Step 3) – In Practice: Fortunately it’s very easy to automate a lot of these steps with SQL Data Catalog utilizing it’s PowerShell cmdlets and REST API. The cmdlets are fully documented and very easy to use (docs here). This allows us to easily scan, classify and copy classifications up to other databases, but we’ll also need to do some checks and report if there are discrepancies, as part of the deployment pipeline that can be investigated.
Are there any columns on Acceptance that aren’t classified but have been deployed to Production? (failure to comply with process)
Are there any columns on Production that have not been classified? (classification drift)
Are there any unclassified columns on Acceptance that have not yet been deployed to Production (for pipeline hygiene purposes)
The other part of this ‘fun’ is reporting what has been changed in the same process. Now fortunately SQL Change Automation spits out a Changes.json file with its Release Artifacts and we can steal that away and find out how many tables have been created or changed in this release and report that back so we can correlate what has been done and what is missing:
So actually getting this up and running is just going to require 3 things:
Data Catalog available and pointed at Acceptance and Production (or your versions of these environments)
Variables set in Azure DevOps to fill the gaps (e.g. Where is Data Catalog? Whats my PowerShell Auth token? What are my Acceptance and PROD DBs called? etc.)
3 is the last step there so you’ll need something like this to run the script:
DatabaseDeploymentJSON – where the JSON file will be with the latest changes in the Prod release
DataCatalogAuthToken – Your PowerShell Auth token from Settings in Data Catalog
DataCatalogUrl – The full URL to your Data Catalog installation, missing the “\” at the end (ending :15156)
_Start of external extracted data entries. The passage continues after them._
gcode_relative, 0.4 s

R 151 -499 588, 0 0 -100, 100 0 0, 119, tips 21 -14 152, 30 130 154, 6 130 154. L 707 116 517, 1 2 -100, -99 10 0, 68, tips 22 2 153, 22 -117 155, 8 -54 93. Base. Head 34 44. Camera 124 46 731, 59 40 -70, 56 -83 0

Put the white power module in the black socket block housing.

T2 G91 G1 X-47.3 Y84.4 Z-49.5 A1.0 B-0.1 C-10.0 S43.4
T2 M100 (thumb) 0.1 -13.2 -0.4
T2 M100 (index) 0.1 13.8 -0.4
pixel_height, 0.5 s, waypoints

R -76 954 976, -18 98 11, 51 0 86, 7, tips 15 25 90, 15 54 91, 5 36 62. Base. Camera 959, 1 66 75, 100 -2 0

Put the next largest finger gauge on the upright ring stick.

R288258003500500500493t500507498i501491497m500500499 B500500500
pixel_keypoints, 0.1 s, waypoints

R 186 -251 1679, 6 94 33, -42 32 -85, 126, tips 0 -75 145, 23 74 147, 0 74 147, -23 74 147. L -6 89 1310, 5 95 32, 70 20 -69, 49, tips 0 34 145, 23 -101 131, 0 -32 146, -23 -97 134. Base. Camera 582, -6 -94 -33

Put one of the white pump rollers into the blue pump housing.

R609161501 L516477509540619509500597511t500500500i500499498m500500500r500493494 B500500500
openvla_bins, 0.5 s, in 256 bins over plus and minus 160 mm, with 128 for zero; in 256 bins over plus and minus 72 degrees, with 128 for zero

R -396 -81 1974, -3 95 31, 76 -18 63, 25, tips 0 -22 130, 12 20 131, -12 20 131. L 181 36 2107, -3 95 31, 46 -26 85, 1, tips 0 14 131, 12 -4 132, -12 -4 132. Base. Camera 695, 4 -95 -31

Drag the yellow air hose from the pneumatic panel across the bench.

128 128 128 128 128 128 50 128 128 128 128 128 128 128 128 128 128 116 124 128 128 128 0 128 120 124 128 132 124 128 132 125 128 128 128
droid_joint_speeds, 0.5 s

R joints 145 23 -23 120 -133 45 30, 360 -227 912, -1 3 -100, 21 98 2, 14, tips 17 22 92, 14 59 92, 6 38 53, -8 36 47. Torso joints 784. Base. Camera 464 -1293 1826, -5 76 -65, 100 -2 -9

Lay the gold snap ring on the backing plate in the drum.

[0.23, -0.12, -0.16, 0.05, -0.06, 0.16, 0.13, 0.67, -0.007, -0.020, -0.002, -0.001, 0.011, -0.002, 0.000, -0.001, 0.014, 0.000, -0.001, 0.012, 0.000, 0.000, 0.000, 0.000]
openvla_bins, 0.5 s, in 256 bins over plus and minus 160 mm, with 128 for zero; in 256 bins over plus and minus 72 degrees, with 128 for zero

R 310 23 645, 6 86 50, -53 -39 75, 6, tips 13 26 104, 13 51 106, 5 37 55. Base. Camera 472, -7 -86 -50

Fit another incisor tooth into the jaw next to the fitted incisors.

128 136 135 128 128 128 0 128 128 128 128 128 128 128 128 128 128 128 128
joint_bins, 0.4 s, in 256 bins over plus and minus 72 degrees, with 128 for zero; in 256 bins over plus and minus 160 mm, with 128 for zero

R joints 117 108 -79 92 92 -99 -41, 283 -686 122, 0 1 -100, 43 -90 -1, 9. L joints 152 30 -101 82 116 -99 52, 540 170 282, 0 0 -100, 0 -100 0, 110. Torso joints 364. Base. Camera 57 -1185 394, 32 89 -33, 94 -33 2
ExportPath (Optional) – I specified the path for my Database Deployment Resources to save typing it out in the Redgate plugins
ProdDB / StageDB – As you would expect, the Production and Acceptance/Staging DBs you’re deploying to/from
ProdInstance / StageInstance – As above, except the instance the Database are located on
In the variables above the Instance and DB names are purely used within Data Catalog, so there’s no need to worry about anything happening to the actual databases themselves!
Once you’ve run through the deployment pipeline a couple of times and the changes.json file is being produced, you can go ahead and copy the script into an inline PowerShell script step in your release and you should find it will fire to life! I simulated an example by modifying my Contacts table and my Articles table, adding 1 column each and deploying both to Acceptance. I then classified just 1 of these in Acceptance in Data Catalog:
and then approved the deployment to Production and tada!
Ok you probably can’t make all that out, but it effectively says:
(Information) Table dbo.Articles was modified in this deployment. (Information) Table dbo.Contacts was modified in this deployment.
That much we knew!
1 column(s) with classifications were discovered on VoiceOfTheDBA Acceptance that are not classified in VoiceOfTheDBA Production: dbo.Articles.TestingPineapple
Excellent, we classified that one so it gets copied up and we can verify that in data catalog against Production:
and finally, we get a warning about Production now containing unclassified columns:
(Alert) The following columns have been discovered on VoiceOfTheDBA Production that require classification: … dbo.Contacts.TestingPineapple … You should classify these columns in VoiceOfTheDBA Acceptance prior to the next deployment.
Just as we expected. Success!
Classification and categorization belongs as part of DevOps, if you expect the context for your business decisions around data to remain evergreen and informed then it cannot sit on the shoulders of one or two people to support it, and it cannot live in a manually updated Excel sheet or document.
By including it within the DevOps process, not only do you add an additional layer of security but you also make it an automated, team activity that can be audited, checked and easily kept up to date.
Is this DevSecOps? Well… not really no. Is this a more secure approach to Database DevOps? Absolutely! Happy DevOpsing!